Descriptive, Predictive, and Prescriptive Analytics: Which one is best for your business?
Big data and analytics are the latest household names in the business and technology world, and they are here to stay. A recent report by the International Data Corporation projects that this industry will be valued at $41.5 billion by 2018, representing a 26.4 percent annual growth rate. What does this mean for your business?
f your organization is already collecting big data, now is the most opportune time to begin analytics on the data. Analytics will provide great insights into your business (and your customers), but only if you know how exploit the full their potential. There are three main types of business analytics: predictive, prescriptive, and descriptive.
Unfortunately, most business owners are not familiar with these concepts. When you think analytics, you’ll often wonder where to begin, or which type of analytics your business needs. Read further to learn more about the three types of data analytics and which of them is best for your business, and how a technology consulting company can help you make informed decision on which analytics to adopt.
Descriptive Analytics
Does your business generate a lot of data from CRMs, ERPs, POS, and HR systems and it becomes a challenge to organize, tabulate or even define it? Descriptive analytics is the solution your business needs. As the name suggests, this type of analytics "describes" different types of data. Many experts consider this as the first step in the analytics process. It performs otherwise complex summaries on data and simplifies it into something humans will understand easily, and can depend on for decision making. The term is used interchangeably with "reporting".
Descriptive analytics offers insights into past occurrences. It also helps in studying consumer behaviors to determine their most likely influence on future outcomes. This class of analytics is the simplest to perform. Experts estimate that over 80 percent of the analytics done by businesses are descriptive, and are mostly social analytics. It’s no surprise then that your business’s social media page will be summarizing tons of data in the background for instance, total number of likes, views, pins, mentions, posts, fans, and many more metrics that will simplify your analysis work a great deal.
Much of descriptive analytics relies on basic computations, such as sums, averages, and counts, on the data fed into the model. This type of analytics can save your business a lot of time and human resources in tabulating critical statistics such as the total stock in your inventory, the average dollar your business spends on every customer in advertising, and annual changes in sales. If your goal is to obtain timely and reliable summaries of different aspects of your business, descriptive analytics should be your go-to option.
Predictive Analytics
Predictive analysis, which steals most of the attention from the other types of analytics, uses data acquired in the past, to predict future outcomes. Historical data, including trends and patterns, can provide a basis for predicting the future outcome of a given situation.
This is a capability almost all businesses wishes it could possess, and one that has the potential to change how people do business. It’s worth noting that predictive analysis is not your definitive answer to what will happen. Rather, it assigns probabilities to a series of possible outcomes, equipping you with the power to decide which direction your business should take.
Predictive analysis has become increasingly popular because of its high applicability in business processes and more specifically, sales. This type of analytics can influence the type of email communications you send out to your customers, your social media strategy, help in analyzing lead sources, and analyzing customer relationship management data. As an added benefit, predictive analytics will serve as an avenue for performing predictions on other data you did not have beforehand.

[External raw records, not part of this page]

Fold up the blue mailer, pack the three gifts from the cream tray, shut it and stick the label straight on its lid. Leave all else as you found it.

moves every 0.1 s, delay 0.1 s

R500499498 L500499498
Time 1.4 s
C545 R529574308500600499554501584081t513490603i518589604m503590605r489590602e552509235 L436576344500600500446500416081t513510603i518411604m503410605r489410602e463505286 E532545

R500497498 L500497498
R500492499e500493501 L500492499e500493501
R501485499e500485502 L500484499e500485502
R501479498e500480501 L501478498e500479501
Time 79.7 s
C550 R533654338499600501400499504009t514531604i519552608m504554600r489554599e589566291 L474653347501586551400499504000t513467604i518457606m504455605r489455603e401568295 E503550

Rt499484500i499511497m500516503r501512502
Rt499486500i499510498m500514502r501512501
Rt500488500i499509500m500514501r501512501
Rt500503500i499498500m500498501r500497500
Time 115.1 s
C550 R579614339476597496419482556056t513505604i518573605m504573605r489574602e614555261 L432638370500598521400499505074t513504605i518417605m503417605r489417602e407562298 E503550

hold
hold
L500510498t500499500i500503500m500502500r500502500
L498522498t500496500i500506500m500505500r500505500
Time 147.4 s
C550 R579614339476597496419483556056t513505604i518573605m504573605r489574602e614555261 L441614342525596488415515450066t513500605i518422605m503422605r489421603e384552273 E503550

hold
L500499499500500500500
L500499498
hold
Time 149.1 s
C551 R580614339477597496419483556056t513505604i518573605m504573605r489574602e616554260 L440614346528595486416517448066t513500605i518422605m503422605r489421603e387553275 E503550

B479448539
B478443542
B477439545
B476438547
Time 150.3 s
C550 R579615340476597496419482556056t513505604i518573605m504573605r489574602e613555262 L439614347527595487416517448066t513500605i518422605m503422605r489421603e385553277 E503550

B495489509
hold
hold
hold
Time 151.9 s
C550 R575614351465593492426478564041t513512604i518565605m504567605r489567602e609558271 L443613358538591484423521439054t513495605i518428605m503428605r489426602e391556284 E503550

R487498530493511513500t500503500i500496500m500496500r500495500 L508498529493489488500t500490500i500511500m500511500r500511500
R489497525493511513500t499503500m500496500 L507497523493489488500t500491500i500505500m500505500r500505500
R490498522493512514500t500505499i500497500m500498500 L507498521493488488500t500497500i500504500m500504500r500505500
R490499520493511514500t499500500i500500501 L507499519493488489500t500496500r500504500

Today, one of the prominent forms of predictive analytics is sentiment analysis. This technique has provided very promising results especially when used on social platforms. Also known as opinion mining, sentiment analysis combines tools such as text analysis, natural language processing, and computational linguistics to assign a sentiment score on the data analyzed. The outcome of such analyses can inform business decisions to a great extent. For instance, by analyzing consumers’ spending trends, you can decide whether to upsell or cross-sell your products.
Prescriptive Analytics
Prescriptive analytics is relatively newer, and also operates on a higher level than both descriptive and predictive analytics. Anne Robinson, Verizon’s director of supply chain strategy & analytics, considers this type of analytics as what will tell you what to do in order to maximize the chances of attaining your business goals. It offers a number of possible courses of action, and proceeds to compute the likely outcome of each alternative action.
In order for prescriptive analytics to be effective, it requires a reliable predictive model that contains two additional, but core components: actionable data and system that tracks and receives feedback from entities impacted by the action(s) taken. This type of analytics combines a variety of tools such as machine learning, algorithms, business rules, and computational models to analyze big data, real-time data, and historical data.
Due to the complexity of administering prescriptive analytics, most businesses are yet to incorporate them into their core processes. However, proper implementation of the analytics model can have an immense impact on how you make business decisions. It will not only quantify the potential impacts of future decisions, but also model the possible outcomes of the decisions to your business, even before you actually make them. If you need advice on the most suitable cause of action for your business, predictive analytics will do just that, and much more.
Having learned about the differences between the three types of analytics, you’re better equipped to decide which one best suits your business. When it comes to the actual adoption of analytics, a technology consulting company can help you decide on the most appropriate model to apply in your business. It will advise on the best tools and infrastructure that will support the selected model, the kind of training (if any) that your staff and personnel will require, and the legal considerations you should make when adopting data analytics.